The Howard Hughes Medical Institute has named its new class of investigators, the Chevy Chase-based medical research nonprofit announced Tuesday.
Out of 1,070 applicants, the institute chose 56 scientists from across the country: 42 men and 14 women.
The program, which has been around since the 1980s, fundamentally changed its application process for the first time, allowing applicants from over 200 institutions to self-nominate. Previously, applicants had to be nominated by a few select schools.
“We had heard some people complaining” about “political reasons why so-and-so wasn’t picked,” said Jack E. Dixon, vice president and chief scientific officer at HHMI.
This also meant more work for HHMI; applications jumped from 200 or 300 to over 1,000, Dixon said. Scientists from 31 institutions, including seven new ones, were
chosen.
But in the end, “diversity came out of the process,” as the openness of the competition “introduced us to people and fields that wouldn’t have been considered in the past … by institutions nominating them,” he noted.
Nontraditional biology fields such as bioengineering, computational science and chemical biology were also brought into the mix.
HHMI is also hoping the wider range of fields will lead to more discoveries. “It’s not uncommon that breakthroughs often occur at the intersection of two fields,” added Dixon.
To be eligible, scientists had to have between four and 10 years of experience as faculty members. HHMI has committed more than $600 million to this new class. The money will be used to pay the full salary and benefits of the investigators over five years. Funds are also used to hire people to help run their labs and purchase new equipment. With the addition of the new class, there are about 356 investigators total, which is about as large as the program has ever been, said Dixon.
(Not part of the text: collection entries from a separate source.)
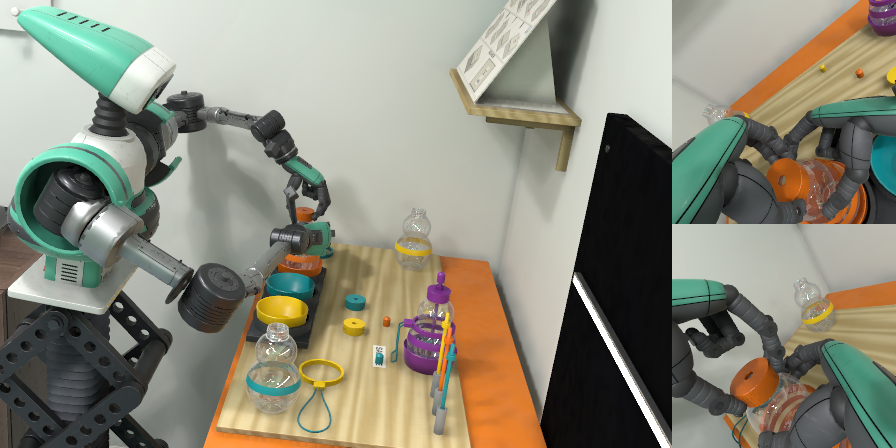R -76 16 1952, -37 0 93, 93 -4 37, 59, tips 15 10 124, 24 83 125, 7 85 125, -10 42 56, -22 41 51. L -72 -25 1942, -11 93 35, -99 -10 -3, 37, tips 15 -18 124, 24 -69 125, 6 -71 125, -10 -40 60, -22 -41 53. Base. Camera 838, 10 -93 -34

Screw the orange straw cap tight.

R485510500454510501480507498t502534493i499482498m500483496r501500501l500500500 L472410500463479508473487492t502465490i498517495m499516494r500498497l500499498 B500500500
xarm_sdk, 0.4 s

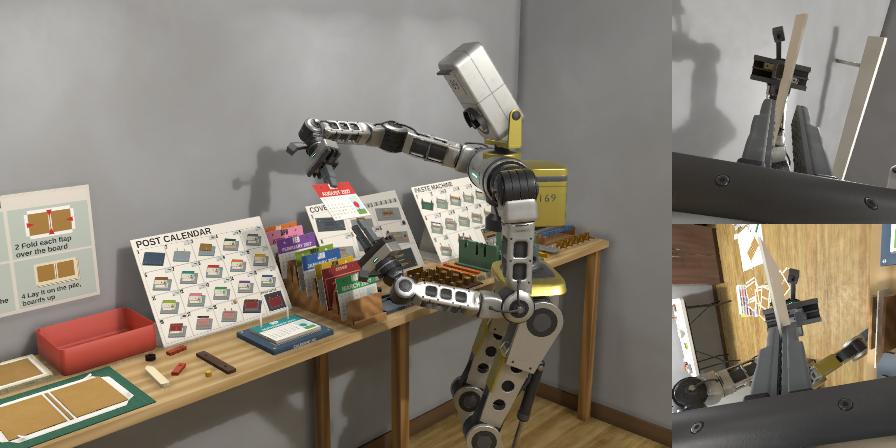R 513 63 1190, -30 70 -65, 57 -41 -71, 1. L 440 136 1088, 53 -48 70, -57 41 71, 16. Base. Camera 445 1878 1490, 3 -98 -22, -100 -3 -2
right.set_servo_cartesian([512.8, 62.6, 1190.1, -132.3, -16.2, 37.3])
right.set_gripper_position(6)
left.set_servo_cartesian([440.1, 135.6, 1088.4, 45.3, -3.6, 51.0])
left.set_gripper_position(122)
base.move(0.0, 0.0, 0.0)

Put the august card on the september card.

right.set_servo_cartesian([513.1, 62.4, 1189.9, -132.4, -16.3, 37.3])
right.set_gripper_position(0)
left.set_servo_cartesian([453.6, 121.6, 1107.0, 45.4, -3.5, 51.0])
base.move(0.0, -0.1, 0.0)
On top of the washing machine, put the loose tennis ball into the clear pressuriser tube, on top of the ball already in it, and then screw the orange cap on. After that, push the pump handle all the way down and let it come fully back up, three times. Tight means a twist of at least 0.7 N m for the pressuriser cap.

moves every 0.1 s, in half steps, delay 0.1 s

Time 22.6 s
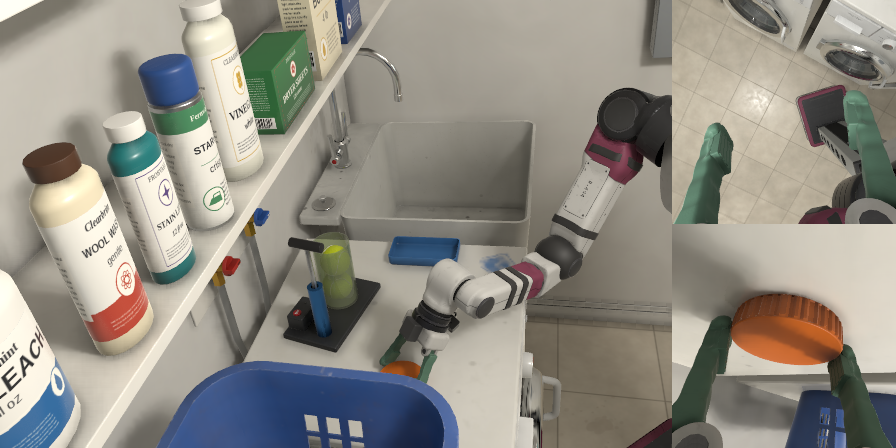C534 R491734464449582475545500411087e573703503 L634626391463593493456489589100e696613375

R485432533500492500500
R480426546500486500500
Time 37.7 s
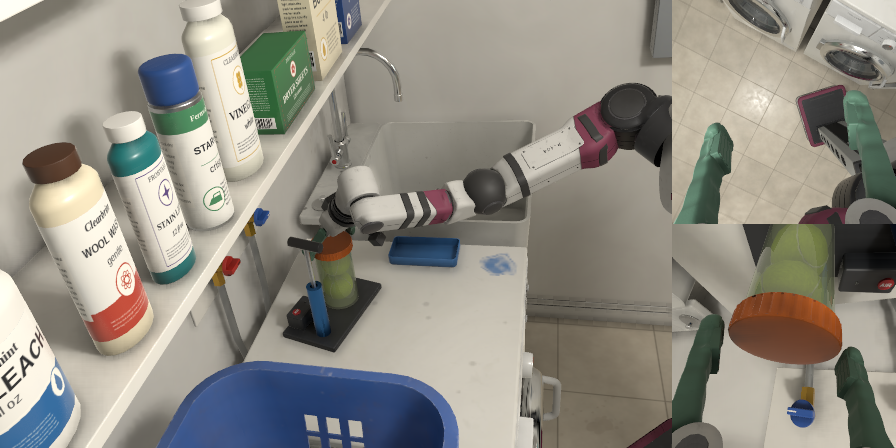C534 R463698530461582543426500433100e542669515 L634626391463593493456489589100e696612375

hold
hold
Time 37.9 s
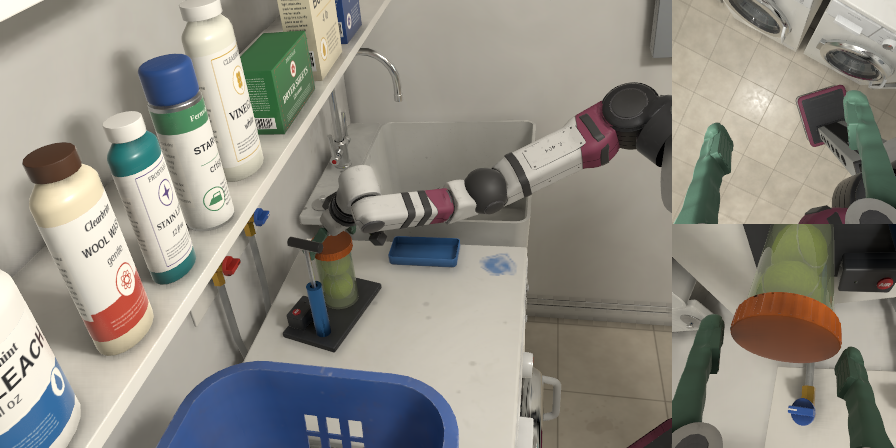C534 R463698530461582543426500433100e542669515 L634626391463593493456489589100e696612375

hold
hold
There are also fewer strings attached to the funding than to monies from the National Institutes of Health, said Duojia Pan, Ph.D., of the Johns Hopkins University School of Medicine, the only recipient in the Washington-Baltimore region. “You have much more freedom in choosing a project,” Pan said, which allows scientists to work in a variety of areas. Pan, who has NIH funding for studying genetics and cell size in fruit flies, would like to branch out and study mice.
HHMI, which has a total endowment of over $18 billion, announces a new competition about every three years.